Jorge Glas no es la enfermedad, es el síntoma
Es inaudito. El vicepresidente Jorge Glas, como el infiel sorprendido en la cama con su amante, se empeña en negarlo todo, en afirmar que no sabía nada sobre las andanzas de su tío, quien por años tuvo acceso a información privilegiada del Gobierno.
En su última rueda de prensa -agresivo y amenazante- Glas no pudo explicar por qué no tuvo información ni control sobre Ricardo Rivera, tampoco respondió por la montaña de casos de corrupción que pasaron por sus narices en los sectores estratégicos.
Su actitud es muy parecida a la que tuvo el expresidente Rafael Correa cuando se supo que su hermano obtuvo contratos con su Gobierno por más de 500 millones.
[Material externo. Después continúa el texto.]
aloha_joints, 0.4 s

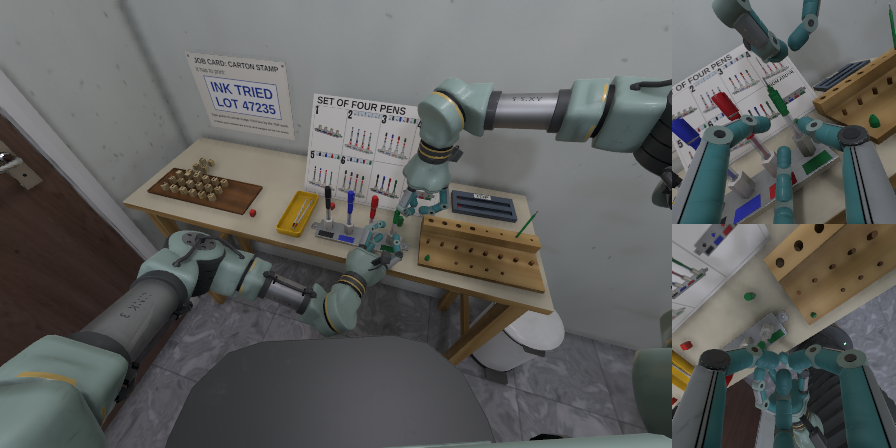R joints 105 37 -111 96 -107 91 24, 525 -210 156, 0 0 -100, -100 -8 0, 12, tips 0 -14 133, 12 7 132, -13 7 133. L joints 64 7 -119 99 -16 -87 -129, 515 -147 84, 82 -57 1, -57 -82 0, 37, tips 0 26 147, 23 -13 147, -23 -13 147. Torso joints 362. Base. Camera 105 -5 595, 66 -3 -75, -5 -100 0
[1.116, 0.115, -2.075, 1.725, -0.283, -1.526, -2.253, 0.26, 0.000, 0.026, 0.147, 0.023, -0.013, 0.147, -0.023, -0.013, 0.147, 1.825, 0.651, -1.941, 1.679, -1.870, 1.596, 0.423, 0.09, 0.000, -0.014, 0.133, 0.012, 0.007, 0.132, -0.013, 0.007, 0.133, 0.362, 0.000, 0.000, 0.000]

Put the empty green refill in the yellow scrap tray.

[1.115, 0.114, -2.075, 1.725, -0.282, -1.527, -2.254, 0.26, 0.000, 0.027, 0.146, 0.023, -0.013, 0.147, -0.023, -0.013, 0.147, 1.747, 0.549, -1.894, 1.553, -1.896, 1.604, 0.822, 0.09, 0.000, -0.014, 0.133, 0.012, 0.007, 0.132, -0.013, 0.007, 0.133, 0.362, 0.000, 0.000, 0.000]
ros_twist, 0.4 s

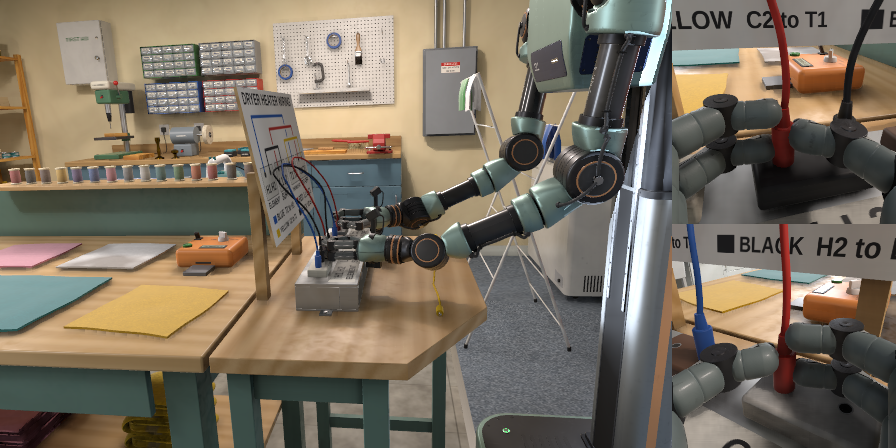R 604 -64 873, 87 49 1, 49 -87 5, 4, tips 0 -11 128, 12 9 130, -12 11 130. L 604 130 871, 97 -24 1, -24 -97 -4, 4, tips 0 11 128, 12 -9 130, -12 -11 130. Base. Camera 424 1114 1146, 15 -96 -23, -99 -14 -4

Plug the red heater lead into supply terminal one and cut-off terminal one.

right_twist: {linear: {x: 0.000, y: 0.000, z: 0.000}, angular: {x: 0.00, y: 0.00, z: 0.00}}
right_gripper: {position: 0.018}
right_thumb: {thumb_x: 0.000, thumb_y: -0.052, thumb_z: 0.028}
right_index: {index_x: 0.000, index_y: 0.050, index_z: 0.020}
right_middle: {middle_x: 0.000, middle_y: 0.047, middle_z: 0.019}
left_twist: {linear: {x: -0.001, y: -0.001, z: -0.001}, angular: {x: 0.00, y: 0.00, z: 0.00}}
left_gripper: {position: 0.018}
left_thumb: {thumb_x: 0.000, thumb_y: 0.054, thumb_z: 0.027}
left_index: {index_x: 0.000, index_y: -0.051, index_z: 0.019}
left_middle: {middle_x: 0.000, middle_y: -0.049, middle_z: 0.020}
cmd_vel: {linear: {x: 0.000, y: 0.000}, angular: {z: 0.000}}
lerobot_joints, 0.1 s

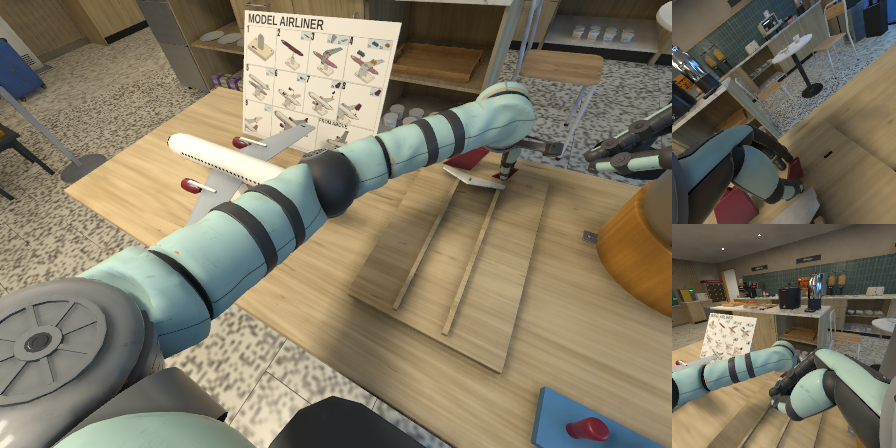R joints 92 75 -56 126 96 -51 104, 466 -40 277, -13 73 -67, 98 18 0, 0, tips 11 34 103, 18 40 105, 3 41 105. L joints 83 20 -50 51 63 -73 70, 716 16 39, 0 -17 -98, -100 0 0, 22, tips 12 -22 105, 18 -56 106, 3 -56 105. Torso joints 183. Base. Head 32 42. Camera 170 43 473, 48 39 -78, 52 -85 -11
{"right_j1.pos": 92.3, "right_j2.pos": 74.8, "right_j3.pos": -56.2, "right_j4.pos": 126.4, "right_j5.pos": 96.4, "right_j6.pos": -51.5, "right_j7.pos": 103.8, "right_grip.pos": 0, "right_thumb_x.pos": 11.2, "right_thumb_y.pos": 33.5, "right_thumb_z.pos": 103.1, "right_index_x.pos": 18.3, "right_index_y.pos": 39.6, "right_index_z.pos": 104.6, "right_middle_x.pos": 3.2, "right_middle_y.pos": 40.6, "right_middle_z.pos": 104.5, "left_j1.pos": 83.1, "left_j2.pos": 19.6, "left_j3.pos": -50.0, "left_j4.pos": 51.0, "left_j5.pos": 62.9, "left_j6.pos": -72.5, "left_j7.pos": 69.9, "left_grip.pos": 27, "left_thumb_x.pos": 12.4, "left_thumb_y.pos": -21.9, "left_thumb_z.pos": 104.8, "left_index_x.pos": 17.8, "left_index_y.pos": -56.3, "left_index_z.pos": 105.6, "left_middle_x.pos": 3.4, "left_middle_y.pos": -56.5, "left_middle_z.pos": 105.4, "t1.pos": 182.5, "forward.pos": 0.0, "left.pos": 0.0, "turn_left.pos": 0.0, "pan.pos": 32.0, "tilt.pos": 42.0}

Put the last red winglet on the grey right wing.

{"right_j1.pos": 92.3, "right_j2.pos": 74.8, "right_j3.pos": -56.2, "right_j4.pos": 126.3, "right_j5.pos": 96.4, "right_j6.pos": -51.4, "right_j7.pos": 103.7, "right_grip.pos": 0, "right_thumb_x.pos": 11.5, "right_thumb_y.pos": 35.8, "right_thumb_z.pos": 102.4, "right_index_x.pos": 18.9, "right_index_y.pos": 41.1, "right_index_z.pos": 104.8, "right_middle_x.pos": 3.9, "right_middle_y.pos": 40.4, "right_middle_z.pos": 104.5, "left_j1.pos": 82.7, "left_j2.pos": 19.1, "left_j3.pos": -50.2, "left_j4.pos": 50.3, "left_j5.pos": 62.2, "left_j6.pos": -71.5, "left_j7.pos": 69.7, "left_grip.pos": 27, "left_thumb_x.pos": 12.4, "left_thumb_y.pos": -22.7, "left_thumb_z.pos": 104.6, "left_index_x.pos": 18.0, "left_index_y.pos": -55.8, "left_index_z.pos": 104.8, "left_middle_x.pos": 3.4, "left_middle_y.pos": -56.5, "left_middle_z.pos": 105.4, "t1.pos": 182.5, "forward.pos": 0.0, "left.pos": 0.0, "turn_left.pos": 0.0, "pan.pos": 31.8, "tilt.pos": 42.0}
Entonces, Correa negó conocer esas contrataciones y enjuició a quienes lo denunciaron.
Glas sigue el mismo libreto. Hoy amenaza con juicios a quienes lo han “difamado” y denuncia un supuesto linchamiento mediático.
Correa y Glas simbolizan un sistema decadente que se enraizó en el país está última década. Caracterizado por la ausencia de controles de la gestión pública.
Así se configuró la hegemonía del movimiento-Estado (Alianza País), que acabó con los contrapesos de las demás funciones, donde se estructuró un esquema corrompido, viciado de lealtades personales.
Pero Glas y Correa no son los mayores problemas del país. Es ese sistema perverso que montaron para impedir la fiscalización, aplacar a la disidencia, encarcelar a opositores y líderes sociales. Ellos son los arquitectos de ese paradigma que enarboló el consumo y el enriquecimiento desaforado y socavó los valores de la honestidad y la transparencia.
Por eso, es oportuno recordar al filósofo Platón y sus reflexiones sobre el bien y la justicia en su libro La República. Para él, el ideal de una sociedad justa estriba en que la política esté subordinada a la ética, sin la cual ésta degenera en ambiciones personales o en la defensa de intereses particulares.
La consulta abre la puerta para desmantelar esa estructura, reconstruir la democracia.